My mom was a nurse. She went to community college. She got an associates of nursing. That was the most college in my family anyone in my immediate family had accomplished. And while I started out my school career very neurotic and single minded, focused on my 4.0 GPA - I didn't end high school that way. Without much extra study I passed easily, but SATs weren't a focus, college wasn't a focus. It didn't seem obtainable. Besides I had jobs already. I was doing what I liked, already. So I drifted along for awhile.
And then there is a the part that many daughters understand. I did not want to become my mother. My mother worked incessantly. We weren't close really because I didn't ever have any time with her. She was at work. And when she wasn't at work she was tired. Like many a Gen X - I raised myself. And my grandmother (mom's mom) who lived with us much of my life, was the person around the most. And my older sister. I was raised by strong women - that mostly weren't my mom. Her life wasn't anything I aspired to. But I didn't know what I wanted. But I wanted something else.
The early 90s were great for so many reasons.
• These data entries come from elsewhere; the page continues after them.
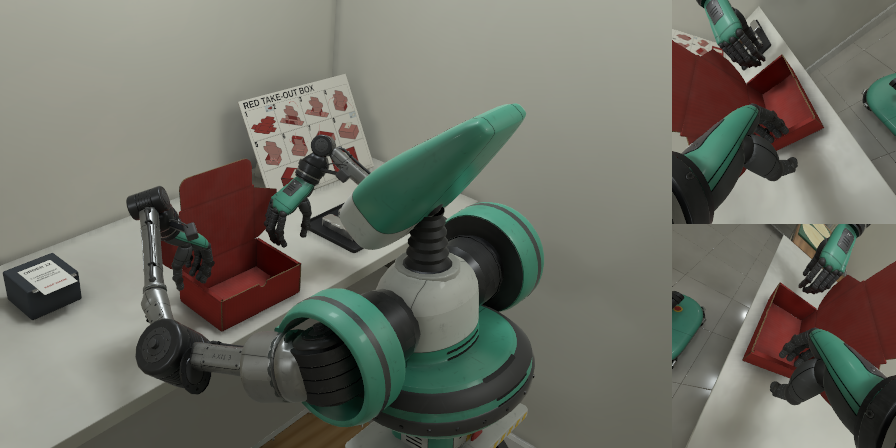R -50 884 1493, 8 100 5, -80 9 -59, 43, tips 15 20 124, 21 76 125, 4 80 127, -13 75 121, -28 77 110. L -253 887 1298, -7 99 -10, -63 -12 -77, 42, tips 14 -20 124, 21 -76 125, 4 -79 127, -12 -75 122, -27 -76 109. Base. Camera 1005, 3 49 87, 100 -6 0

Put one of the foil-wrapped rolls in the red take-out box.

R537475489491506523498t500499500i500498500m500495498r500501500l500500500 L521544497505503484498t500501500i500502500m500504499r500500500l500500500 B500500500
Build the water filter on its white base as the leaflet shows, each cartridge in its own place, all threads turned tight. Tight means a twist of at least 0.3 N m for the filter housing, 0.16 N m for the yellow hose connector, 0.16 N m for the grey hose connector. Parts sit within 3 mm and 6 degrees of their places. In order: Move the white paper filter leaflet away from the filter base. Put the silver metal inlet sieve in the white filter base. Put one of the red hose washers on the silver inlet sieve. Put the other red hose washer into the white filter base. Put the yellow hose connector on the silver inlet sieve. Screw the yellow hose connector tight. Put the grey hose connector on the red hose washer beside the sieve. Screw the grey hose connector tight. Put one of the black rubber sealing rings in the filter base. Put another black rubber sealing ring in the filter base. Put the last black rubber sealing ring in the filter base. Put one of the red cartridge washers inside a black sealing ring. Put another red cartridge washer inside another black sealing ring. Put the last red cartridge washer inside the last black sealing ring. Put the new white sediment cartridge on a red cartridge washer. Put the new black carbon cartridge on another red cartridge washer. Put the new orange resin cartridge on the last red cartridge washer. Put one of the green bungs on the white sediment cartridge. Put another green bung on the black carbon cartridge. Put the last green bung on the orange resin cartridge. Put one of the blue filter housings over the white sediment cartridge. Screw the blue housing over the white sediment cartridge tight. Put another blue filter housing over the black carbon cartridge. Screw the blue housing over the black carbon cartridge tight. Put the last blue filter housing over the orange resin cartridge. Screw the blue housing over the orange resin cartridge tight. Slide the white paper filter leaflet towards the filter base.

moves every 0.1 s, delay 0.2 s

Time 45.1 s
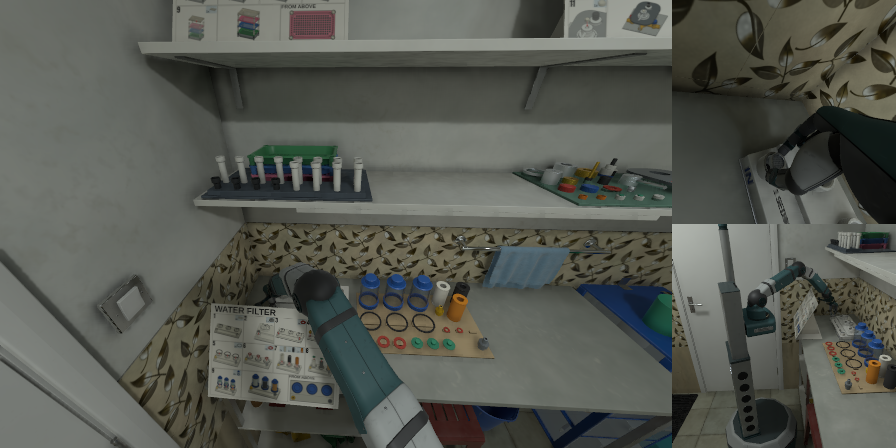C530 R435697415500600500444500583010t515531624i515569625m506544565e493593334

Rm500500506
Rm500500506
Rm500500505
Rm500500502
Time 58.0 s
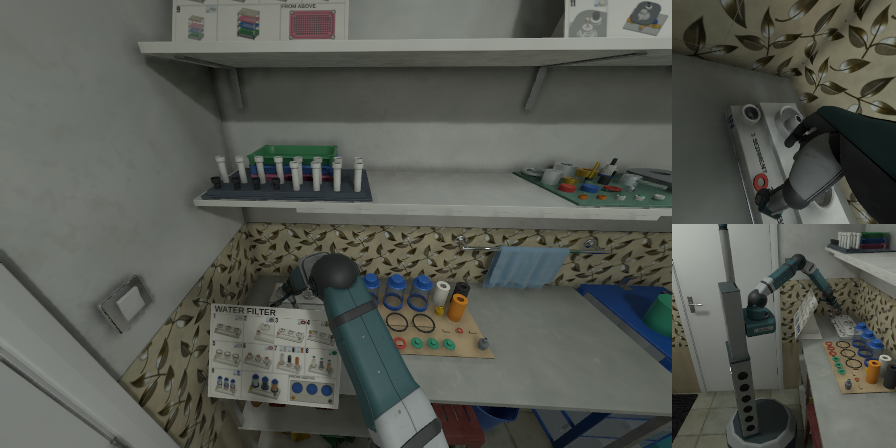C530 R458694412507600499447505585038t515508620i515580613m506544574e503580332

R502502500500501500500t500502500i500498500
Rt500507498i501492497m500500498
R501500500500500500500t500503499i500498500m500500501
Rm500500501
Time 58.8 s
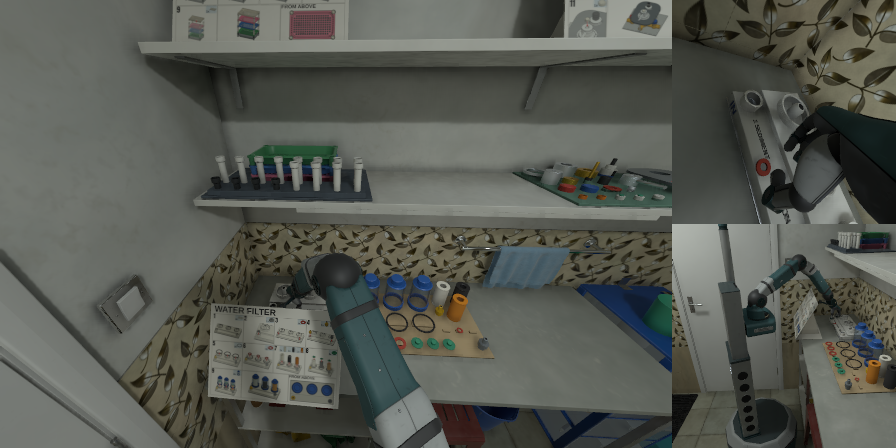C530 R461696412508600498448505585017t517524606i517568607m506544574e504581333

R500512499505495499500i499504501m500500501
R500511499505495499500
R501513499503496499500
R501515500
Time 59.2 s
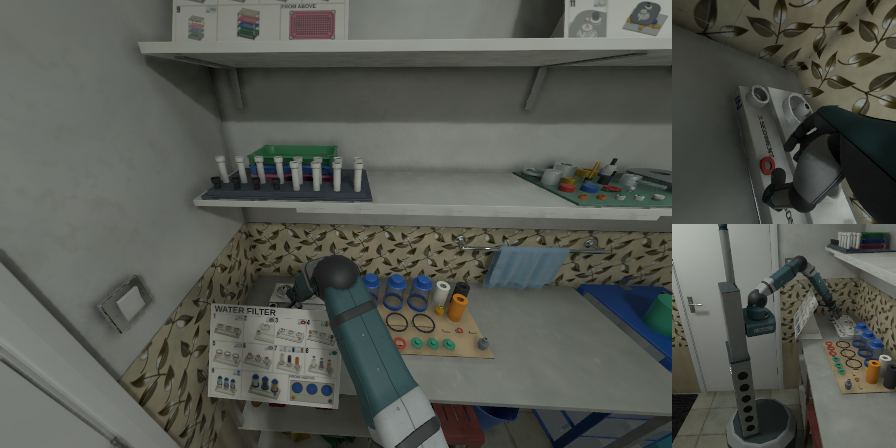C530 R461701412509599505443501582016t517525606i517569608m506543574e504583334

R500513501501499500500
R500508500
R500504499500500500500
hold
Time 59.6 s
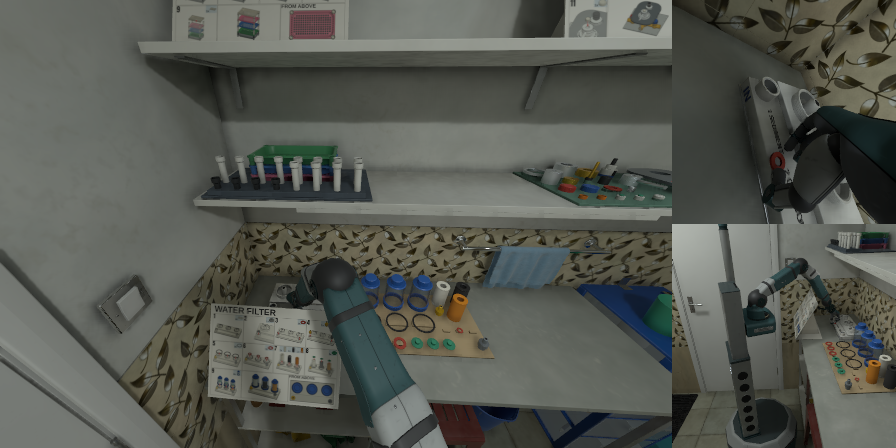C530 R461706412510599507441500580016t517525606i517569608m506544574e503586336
One of them being the early Internet. I discovered it and I made a zillion online friends. And I got in my Volkswagen Cabriolet and I went to go see them. In California, in Texas, in Minnesota. In North Carolina and Maine. And they came to see me. From Canada, and Kansas, Las Vegas... It was astonishingly stupid, and dangerous and fun. I was fortunate. Nothing bad happened. I learned a lot. I went a lot of places. I met amazing and horrible people. I had experiences. That's what you can do when you are young.
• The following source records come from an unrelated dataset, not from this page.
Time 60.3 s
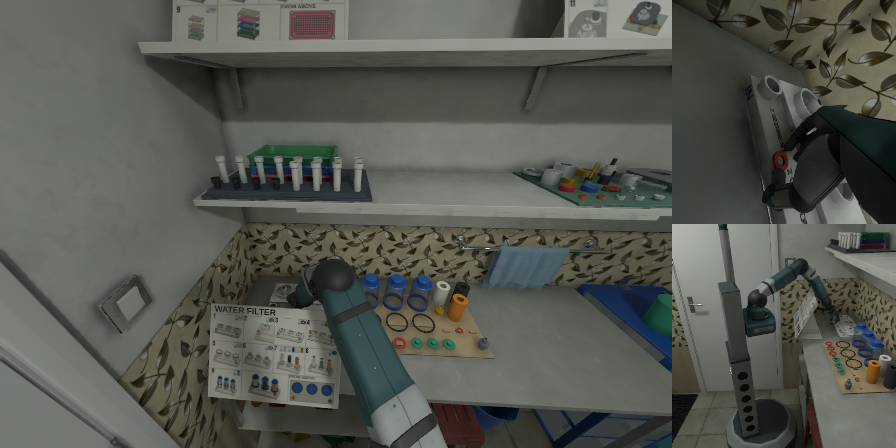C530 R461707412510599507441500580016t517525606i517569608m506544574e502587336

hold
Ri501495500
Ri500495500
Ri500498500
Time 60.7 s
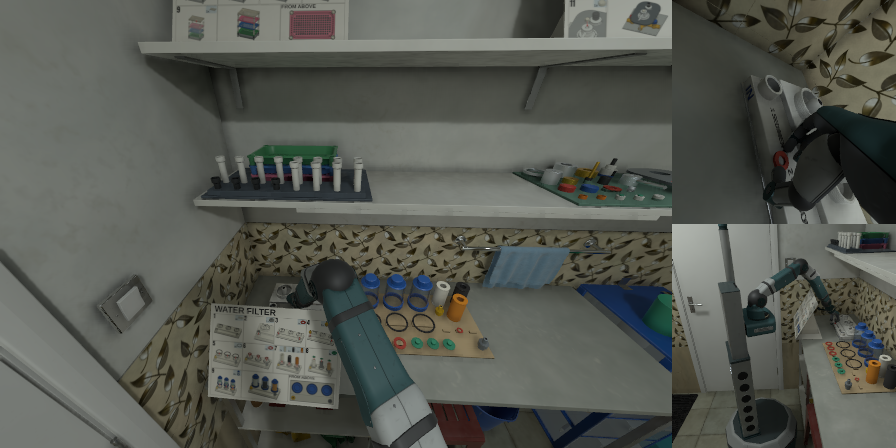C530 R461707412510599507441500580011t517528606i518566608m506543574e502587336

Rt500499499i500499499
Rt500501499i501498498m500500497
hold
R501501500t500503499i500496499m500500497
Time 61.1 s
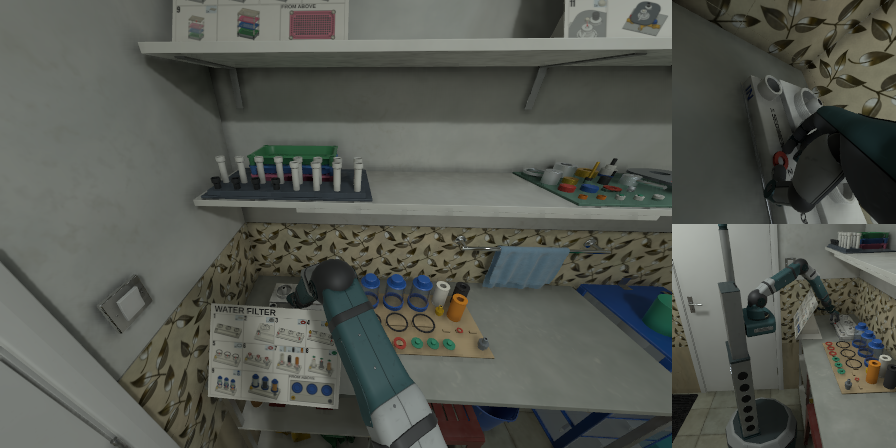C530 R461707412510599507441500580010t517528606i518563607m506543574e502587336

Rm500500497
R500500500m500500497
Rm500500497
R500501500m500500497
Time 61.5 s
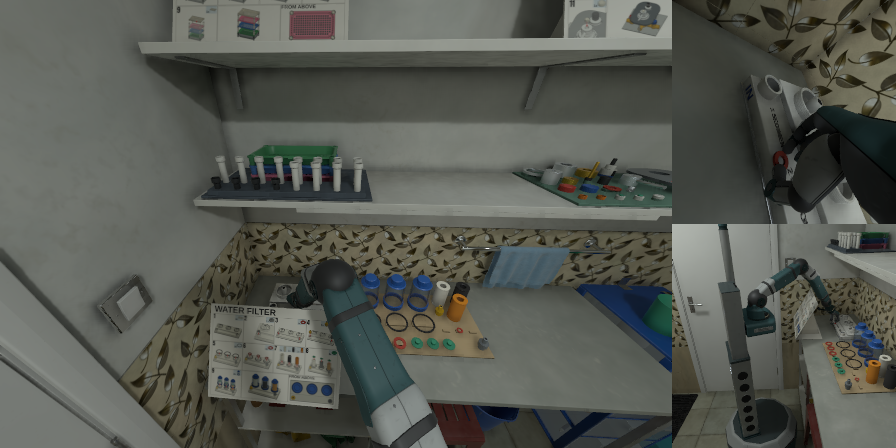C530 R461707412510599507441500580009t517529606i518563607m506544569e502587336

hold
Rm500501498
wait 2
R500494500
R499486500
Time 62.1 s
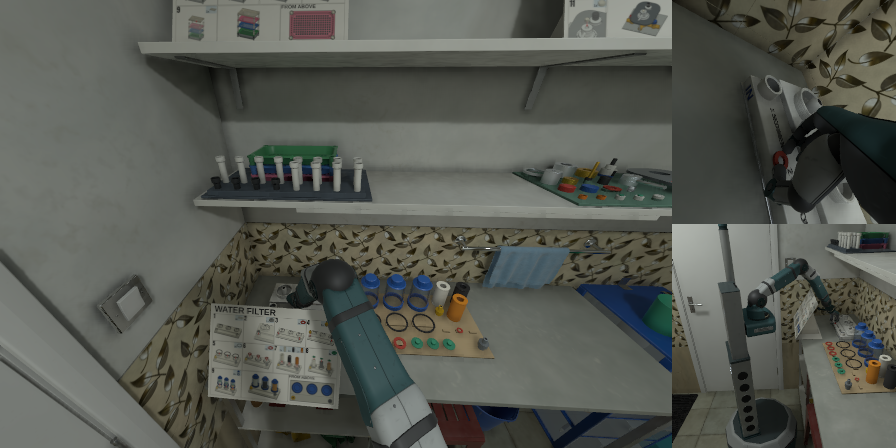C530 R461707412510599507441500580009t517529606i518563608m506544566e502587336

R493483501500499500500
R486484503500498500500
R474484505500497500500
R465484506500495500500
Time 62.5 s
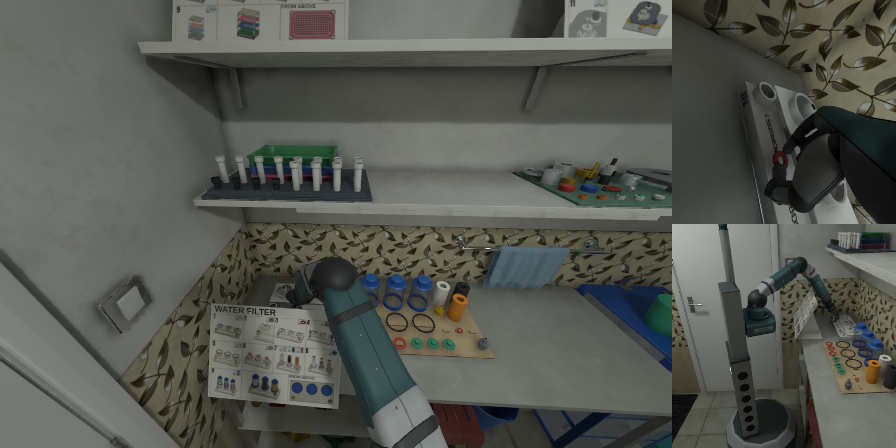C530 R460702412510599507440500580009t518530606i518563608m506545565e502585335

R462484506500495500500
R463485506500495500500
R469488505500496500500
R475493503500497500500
While my cohort were were in school. I was an intern at a Las Vegas newspaper in their burgeoning online department. I was a delivery driver in the Twin Cities - a really bad one, because it's very easy to get lost in Minneapolis and St. Paul with only a street atlas. I went to goth clubs in Raleigh, I saw Prince at First Ave, and when I came home I stayed out all night in the rain kissing the wrong people at the right time and then spent the day at Lollapalooza with Siouxsie and Trent and Ice T. I had so much fun. But no purpose. Lots of life experience. But no academic bona fides.
But I still believed in Bowie's advice. I did a lot of things that made me feel like I was out of my depth. One of the last ones was moving to Georgia. Oh and I went to a David Bowie concert the last night before I left the PNW for the South. My beautiful, green, mossy, mountainous home surrounded by water and rain forests and all that I knew - I left it for heat and humidity and the promise of something else I won't go in to. But it lead to this. I had a support system and found family for most of the years before. But then I had to take care of someone. And realized that my understanding of nursing and my curiosity about science and physiology would serve me well if I gave in. And went to nursing school. It was also the promise of a stable career that even though I was late in life to be starting - would embrace me anyway, and benefit from my varied life experiences.
So I took the plunge.
But I was many years removed from academia. My AP credits were still good and served me well. But I had to enroll and start from scratch with prerequisites, mostly math and science. To gain a spot in a reputable and highly rated nursing program at a state school the word on the street was you needed a 4.0 GPA in your pre-reqs. It was the beginning of the many hurdles I would face on my way to becoming a critical care NP. But I knew I was "about in the right place to do something exciting."